Featured image: https://www.pexels.com/fr-fr/photo/famille-marchant-sur-le-chemin-1682497/

Ontario Passes Landmark Climate Change Legislation

Today, Ontario passed landmark climate change legislation that lays a foundation for the province to join the biggest carbon market in North America and ensures that the province is accountable for responsibly and transparently investing proceeds from the cap and trade program into actions that reduce greenhouse gas pollution, create jobs and help people and businesses shift to a low-carbon economy.

Under the Climate Change Mitigation and Low-Carbon Economy Act, money raised from Ontario’s cap and trade program will be deposited into a new Greenhouse Gas Reduction Account. The account will invest every dollar in green projects and initiatives that reduce emissions.

Following extensive consultation with industry and other groups, the legislation was strengthened by now requiring enhanced accountability and public reporting on the province’s upcoming Climate Change Action Plan and investment of cap and trade proceeds.

From J. Magnuson's Book on the approaching post-carbon economy. Link below.
           From J. Magnuson’s Book on the approaching post-carbon economy. Link below.
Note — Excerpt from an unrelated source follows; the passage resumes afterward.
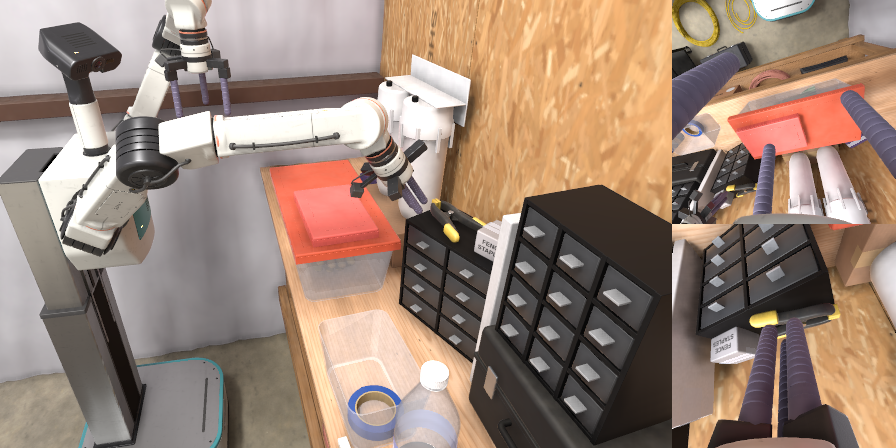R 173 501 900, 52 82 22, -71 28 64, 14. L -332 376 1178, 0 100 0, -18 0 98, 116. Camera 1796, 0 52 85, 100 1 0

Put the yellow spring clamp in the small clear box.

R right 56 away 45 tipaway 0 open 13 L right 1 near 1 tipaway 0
Ontario will post its final cap and trade regulation upon royal assent of the legislation. The regulation covers detailed rules and obligations for businesses participating in the program. The final design was also informed by extensive consultation https://www.ontario.ca/page/cap-and-trade-consultations-summary with businesses, industry, the public, environmental organizations and Indigenous communities.

Climate change is not a distant threat – it is already costing the people of Ontario. It has damaged our environment, caused extreme weather like floods and droughts, and hurt our ability to grow food in some regions. Over the near term, climate change will increase the cost of food and insurance rates, harm wildlife and nature, and eventually make the world inhospitable for our children and grandchildren.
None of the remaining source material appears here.